Do you trust me? 2011 top-brands reputation survey shows a change in why we trust brands.

 

Ask any marketer worth their salt to name their top three most important factors in a brand-consumer relationship and I bet my last Rashun “trust” will feature.

These same marketers might be interested (read: not all that surprised) to note that the latest reputation survey released from the states indicates that a brand’s “openness” and “ethical behavior” are more important now than they’ve been in previous years.

Brand and consumer interaction via social media networks has almost certainly been playing a role in this shift as, I guess, has the slowly mending global economy.

The annual study, conducted by global marketing giant Prophet, polls just under 5000 US consumers asking them to rank Fortune500 companies against different criteria.

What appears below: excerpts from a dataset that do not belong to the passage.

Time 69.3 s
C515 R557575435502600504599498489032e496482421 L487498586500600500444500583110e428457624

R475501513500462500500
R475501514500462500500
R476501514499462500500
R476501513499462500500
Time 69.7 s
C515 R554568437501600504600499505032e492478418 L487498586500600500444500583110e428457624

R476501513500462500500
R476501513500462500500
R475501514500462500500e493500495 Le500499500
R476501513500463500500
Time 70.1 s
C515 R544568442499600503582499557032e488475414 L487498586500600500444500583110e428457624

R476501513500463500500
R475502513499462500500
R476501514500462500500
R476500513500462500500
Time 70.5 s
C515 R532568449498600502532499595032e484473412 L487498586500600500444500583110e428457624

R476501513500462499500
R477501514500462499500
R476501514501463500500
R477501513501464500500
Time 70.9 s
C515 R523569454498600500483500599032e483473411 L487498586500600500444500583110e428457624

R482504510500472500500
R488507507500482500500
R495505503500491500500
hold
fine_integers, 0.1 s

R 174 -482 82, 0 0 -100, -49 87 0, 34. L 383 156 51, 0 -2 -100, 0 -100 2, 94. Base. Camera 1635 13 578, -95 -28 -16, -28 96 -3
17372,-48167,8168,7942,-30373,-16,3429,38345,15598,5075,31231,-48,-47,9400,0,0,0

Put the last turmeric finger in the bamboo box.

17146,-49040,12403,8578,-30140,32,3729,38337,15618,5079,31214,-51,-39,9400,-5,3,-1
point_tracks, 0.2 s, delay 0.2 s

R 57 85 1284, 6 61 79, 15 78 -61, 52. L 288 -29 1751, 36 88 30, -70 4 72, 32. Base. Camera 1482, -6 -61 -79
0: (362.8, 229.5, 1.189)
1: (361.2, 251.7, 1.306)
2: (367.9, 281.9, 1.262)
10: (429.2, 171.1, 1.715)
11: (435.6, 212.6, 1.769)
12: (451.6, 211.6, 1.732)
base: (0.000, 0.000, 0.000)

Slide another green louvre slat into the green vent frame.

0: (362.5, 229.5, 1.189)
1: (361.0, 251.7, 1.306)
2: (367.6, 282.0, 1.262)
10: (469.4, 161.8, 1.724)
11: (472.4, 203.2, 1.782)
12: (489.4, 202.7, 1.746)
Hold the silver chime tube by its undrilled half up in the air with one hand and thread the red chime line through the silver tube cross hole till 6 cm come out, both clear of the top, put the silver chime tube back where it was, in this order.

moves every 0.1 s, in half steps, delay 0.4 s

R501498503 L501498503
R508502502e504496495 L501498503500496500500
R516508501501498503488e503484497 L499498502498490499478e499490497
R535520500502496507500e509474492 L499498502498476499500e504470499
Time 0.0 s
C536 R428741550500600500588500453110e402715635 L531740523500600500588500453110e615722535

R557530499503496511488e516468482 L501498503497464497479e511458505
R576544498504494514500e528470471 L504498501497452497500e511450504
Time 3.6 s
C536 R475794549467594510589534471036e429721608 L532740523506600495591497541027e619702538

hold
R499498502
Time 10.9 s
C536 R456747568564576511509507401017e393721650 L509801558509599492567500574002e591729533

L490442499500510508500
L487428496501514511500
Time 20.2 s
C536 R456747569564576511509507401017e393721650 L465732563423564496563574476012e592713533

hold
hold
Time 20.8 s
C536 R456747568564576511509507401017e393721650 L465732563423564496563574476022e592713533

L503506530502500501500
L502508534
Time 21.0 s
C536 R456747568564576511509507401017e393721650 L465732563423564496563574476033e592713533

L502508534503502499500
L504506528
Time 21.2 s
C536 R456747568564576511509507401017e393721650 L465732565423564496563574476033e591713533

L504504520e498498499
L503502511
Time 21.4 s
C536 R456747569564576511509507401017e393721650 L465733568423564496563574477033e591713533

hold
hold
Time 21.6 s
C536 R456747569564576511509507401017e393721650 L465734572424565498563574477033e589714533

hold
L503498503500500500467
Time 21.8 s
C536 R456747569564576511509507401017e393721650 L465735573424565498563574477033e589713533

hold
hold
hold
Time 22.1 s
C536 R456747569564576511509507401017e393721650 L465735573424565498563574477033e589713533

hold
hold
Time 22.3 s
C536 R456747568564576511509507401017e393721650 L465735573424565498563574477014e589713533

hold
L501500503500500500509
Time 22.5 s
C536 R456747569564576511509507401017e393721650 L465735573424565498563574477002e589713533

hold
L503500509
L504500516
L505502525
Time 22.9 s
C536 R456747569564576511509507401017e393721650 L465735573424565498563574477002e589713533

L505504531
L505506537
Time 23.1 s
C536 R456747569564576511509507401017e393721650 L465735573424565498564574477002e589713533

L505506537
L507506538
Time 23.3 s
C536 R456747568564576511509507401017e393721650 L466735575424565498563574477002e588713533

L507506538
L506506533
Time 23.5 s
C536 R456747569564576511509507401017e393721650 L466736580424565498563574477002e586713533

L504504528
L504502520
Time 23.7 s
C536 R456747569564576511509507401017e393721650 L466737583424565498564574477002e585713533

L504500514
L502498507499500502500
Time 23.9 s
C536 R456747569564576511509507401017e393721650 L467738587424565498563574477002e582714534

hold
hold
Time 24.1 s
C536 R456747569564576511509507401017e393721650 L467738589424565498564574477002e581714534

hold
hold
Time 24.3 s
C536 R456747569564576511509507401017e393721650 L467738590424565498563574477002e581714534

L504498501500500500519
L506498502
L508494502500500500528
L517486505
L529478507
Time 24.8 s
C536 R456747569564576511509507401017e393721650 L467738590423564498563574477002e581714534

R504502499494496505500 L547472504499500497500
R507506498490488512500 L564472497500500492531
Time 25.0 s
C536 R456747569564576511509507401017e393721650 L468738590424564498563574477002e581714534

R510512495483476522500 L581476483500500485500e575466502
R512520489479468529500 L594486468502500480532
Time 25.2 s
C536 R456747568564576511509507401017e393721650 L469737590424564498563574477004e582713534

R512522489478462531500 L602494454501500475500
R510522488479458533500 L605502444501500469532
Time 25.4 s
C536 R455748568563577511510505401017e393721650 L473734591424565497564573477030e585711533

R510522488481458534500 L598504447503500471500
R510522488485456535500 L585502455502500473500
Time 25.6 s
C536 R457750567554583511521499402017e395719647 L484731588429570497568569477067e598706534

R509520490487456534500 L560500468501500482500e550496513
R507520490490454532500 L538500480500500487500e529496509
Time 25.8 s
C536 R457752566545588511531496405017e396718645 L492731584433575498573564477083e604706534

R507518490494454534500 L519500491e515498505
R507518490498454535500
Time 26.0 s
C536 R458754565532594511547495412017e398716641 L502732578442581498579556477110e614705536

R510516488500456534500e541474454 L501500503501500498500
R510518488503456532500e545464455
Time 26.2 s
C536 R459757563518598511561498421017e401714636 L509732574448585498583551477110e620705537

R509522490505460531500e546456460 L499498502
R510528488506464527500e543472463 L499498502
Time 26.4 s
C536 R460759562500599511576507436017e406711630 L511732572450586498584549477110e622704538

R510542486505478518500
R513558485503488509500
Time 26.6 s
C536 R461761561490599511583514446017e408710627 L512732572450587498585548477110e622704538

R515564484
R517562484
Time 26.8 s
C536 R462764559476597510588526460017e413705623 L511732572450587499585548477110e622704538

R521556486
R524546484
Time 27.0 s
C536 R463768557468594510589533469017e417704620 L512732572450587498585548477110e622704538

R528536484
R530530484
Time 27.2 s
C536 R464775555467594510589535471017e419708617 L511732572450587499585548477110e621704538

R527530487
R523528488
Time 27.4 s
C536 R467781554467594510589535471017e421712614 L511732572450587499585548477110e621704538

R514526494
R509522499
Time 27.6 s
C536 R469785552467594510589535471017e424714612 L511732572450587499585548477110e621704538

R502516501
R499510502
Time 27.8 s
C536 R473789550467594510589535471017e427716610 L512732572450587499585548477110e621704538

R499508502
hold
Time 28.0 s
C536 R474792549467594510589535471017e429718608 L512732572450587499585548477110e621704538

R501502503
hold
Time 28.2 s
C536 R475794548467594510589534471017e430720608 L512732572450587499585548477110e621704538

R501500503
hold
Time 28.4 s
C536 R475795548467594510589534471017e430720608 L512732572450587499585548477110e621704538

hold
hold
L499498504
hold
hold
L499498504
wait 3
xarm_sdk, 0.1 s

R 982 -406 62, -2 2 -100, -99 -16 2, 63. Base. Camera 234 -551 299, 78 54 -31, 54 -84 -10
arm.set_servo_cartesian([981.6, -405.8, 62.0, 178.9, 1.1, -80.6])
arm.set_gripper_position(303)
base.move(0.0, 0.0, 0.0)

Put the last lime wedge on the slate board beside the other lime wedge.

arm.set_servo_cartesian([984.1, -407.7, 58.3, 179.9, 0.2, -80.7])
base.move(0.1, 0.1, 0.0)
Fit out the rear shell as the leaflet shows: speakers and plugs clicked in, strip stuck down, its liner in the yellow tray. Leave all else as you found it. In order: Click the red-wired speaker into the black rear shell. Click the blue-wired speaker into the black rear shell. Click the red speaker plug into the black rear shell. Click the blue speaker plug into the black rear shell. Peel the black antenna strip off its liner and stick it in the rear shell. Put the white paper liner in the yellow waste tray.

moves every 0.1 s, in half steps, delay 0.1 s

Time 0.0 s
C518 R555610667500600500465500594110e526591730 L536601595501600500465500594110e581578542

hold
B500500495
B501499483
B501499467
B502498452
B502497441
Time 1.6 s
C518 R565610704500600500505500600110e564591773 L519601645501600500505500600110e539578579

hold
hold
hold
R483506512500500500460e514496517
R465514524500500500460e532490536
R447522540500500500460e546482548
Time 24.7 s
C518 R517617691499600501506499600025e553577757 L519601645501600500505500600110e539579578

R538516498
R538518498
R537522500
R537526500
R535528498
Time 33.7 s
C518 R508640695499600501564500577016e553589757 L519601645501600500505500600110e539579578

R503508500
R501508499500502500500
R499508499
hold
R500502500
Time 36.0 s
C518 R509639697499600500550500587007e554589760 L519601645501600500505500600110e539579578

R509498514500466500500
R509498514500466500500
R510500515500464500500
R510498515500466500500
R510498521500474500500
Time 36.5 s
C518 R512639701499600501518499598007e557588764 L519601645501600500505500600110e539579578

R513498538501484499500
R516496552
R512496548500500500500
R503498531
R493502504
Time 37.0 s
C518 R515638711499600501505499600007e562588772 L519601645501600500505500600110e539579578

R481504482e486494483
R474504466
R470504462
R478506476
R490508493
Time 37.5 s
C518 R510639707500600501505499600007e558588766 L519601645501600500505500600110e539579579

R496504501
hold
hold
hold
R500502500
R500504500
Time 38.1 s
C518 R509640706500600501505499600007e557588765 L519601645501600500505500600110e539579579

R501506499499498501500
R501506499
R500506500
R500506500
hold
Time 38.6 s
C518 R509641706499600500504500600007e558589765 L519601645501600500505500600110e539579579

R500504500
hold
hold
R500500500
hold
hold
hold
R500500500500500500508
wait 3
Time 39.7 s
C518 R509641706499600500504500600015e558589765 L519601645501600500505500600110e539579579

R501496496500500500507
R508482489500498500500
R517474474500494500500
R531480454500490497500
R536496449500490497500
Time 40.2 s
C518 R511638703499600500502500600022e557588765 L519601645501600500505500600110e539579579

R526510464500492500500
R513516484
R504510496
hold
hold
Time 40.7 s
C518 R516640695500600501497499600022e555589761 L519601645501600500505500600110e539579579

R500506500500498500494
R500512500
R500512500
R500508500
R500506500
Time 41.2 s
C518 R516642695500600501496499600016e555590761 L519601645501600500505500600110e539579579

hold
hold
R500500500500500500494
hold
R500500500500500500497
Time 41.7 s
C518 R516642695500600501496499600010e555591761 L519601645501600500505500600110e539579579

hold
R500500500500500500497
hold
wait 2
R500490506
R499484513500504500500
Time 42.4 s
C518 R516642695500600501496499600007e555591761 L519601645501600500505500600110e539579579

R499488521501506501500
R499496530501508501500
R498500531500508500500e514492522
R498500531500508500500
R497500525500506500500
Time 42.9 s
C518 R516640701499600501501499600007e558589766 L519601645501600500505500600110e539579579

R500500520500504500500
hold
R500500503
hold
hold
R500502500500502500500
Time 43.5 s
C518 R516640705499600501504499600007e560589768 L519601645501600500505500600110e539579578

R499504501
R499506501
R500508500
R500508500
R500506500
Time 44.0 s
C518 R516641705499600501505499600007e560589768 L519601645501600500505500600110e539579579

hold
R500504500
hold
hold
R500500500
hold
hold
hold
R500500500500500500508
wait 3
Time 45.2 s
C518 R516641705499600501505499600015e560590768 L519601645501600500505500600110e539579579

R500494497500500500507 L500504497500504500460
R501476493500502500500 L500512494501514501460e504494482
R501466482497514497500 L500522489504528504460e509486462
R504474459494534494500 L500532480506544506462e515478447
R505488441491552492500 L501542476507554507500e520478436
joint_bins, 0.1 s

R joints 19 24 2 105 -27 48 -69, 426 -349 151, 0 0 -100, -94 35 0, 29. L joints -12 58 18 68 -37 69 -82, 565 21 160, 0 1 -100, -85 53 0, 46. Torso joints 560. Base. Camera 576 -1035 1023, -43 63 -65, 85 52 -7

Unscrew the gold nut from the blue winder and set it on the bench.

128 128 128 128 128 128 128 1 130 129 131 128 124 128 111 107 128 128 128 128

It’s a piece of research that brand-geeks like me look forward to reading every year, not only because it’s nice to see whether people are feeling more warm and fuzzy about BP or Mobil this year, but also because it gives us an indication as to what factors consumers are considering when they decide a brand is “trustworthy” or not. It helps us design strategies for using tools like Facebook in a way that is actually going to resonate with consumers (read: sell stuff).

This year’s results are not that surprising: CPG and technology giants lead the pack with Kraft, Kellogg’s, Johnson&Johnson, General Mills and Sony making up the Top 5. It’s cool to note Nestle is still sitting in the Top 10 after a tough couple of years, proving that while social media tools are incredibly powerful for influencing reputation, they’re not the only powerful tool.

And just a note to the haters, I mean “cool” as in “interesting”, not as in “I support palm oil over-production and welcome your hate-mail”.

But as my mum would say, the really nutty bit of this research comes at the end where we see this graph:

According to this study (and its analysis, because us brand-geeks like to hedge our claims), there seems to be a subtle shift happening in what things consumers are considering when judging reputation and trustworthiness.

There’s a pretty clear skew towards personal relevance and pace-setter attributes in the 2010 drivers. These are generally factors that are related to how a brand is communicating – is it open and honest? Does it have an ethical standpoint? Is it relevant to me and does it share my values?

The 2009 drivers, by comparison, are largely product/service related – Do the products work? Are they reliable? Are they good value for money? Exactly what you’d expect from a marketplace mired in the doom and gloom of recession.

As economic optimism rises, people are beginning to look for trusting relationships with brands that offer a reliable product, sure, but that also ones that don’t betray their personal values.

This offers great opportunities for brands (and marketers) to use the entire communications arsenal at their disposal – social tools included – to make sure they’re letting their consumers know not only what they do, but also why they do it.

 

[Image Credit: Bradley’s Blog]

Editor in Chief at here SMNZ, I have a passion for social and digital media. When not writing and managing SMNZ I am the Head of Innovation at TAG The Agency, a digital ad agency and the Head of Sales and Marketing for End-Game, a software development agency. I'm also involved with a number of startups and I am always keen to support those that are bold enough to give things a go. Start something, better to try than to live wondering what if...

4 Comments

    1. Hmsteemson Reply

      I’d say the equation went: transparency + being ethically aligned with me = trust. No point being transparent when your company is a douche.

      I DO agree on the awesomeness of the post.

  1. Eva Reply

    Trust for me is mainly based on brands that:
    * avoid food additives which are known to be harmful.
    * Give good quality with a great flavour
    * are affordable value for money.
    I get so fed up with the these things being absent that I have taken to making my own versions from scratch rather than compromising my families health and solvency.

    1. The Common Room Reply

      Thanks Eva,
      I think as the economy begins to recover (or at least, the public start to FEEL like the economy is beginning to recover), we’re going to see a lot more people making purchasing decisions that are driven by their ideals, as well as their wallets. Things like fair production standards (eg. free-range), wholesome or natural ingredients, premium taste and appearance, and locally grown have been set aside for a lot of people as house-hold budgets have grown tighter and tighter.
      As the market demands more ethical products, and our spend reflects our desire, manufacturers are sure to provide them.